Nach Auffassung des Beirats müsste für die Aufführungs- und Spielorte eine noch bessere Verteilung über das gesamte Stadtgebiet ins Auge gefasst werden. In Bezug auf die Veranstaltungsformate sollten noch mehr partizipative Elemente (Schulprojekte mit eigener Präsentationsplattform, Bürgerbühnen-Workshops) ins Programm aufgenommen werden.

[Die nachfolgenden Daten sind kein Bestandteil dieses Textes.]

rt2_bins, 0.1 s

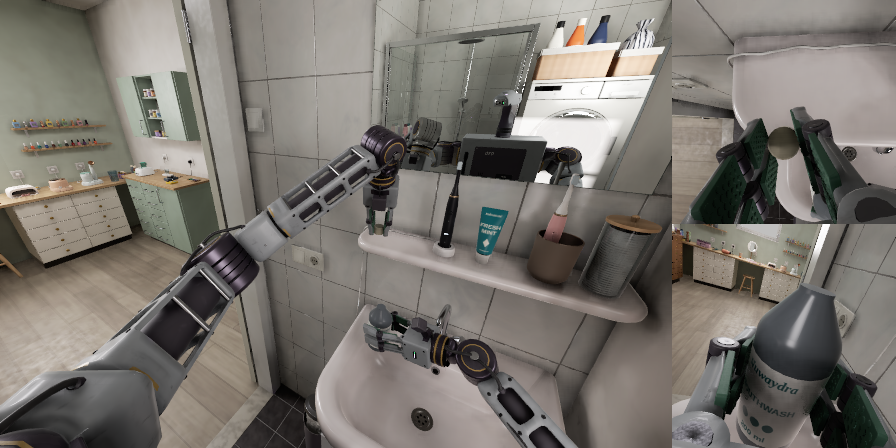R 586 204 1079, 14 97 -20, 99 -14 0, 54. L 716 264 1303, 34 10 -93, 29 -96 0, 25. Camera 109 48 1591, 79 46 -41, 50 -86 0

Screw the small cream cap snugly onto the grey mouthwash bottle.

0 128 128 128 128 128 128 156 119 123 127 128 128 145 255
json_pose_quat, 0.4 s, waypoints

Außerdem müsste, um der überragenden Bedeutung Bertolt Brechts für die Stadt Augsburg Rechnung zu tragen, eine ganzjährige Struktur der Brechtpflege geschaffen werden. Diese könnte von der Strahlkraft des Brechfestivals profitieren. Erforderlich sei eine effektive und nachhaltige Vernetzung des Brechtfestivals mit Brechthaus, Brechtpreis, den Brechtführungen und der Brechtforschung. Wünschenswert sei auch ein verstärkter wechselseitiger Austausch mit anderen großen städtischen Events wie zum Beispiel dem Modularfestival und dem Friedensfest.
Für das Übergangsjahr 2017 schlägt der Kulturbeirat vor, mit dem bewährten lokalen Team zu arbeiten. “Es ist nicht unabdingbar, die Leitung des Festivals in die Hände einer externen Einzelperson zu legen. Zugleich ist eine verstetigte Struktur des Brechtfestivals zu schaffen, die der zukünftigen Leitung den Einstieg in ihre Arbeit erleichtert. In Bezug auf die zukünftige Festivalleitung ist der Kulturbeirat im Auswahlverfahren zu beteiligen.”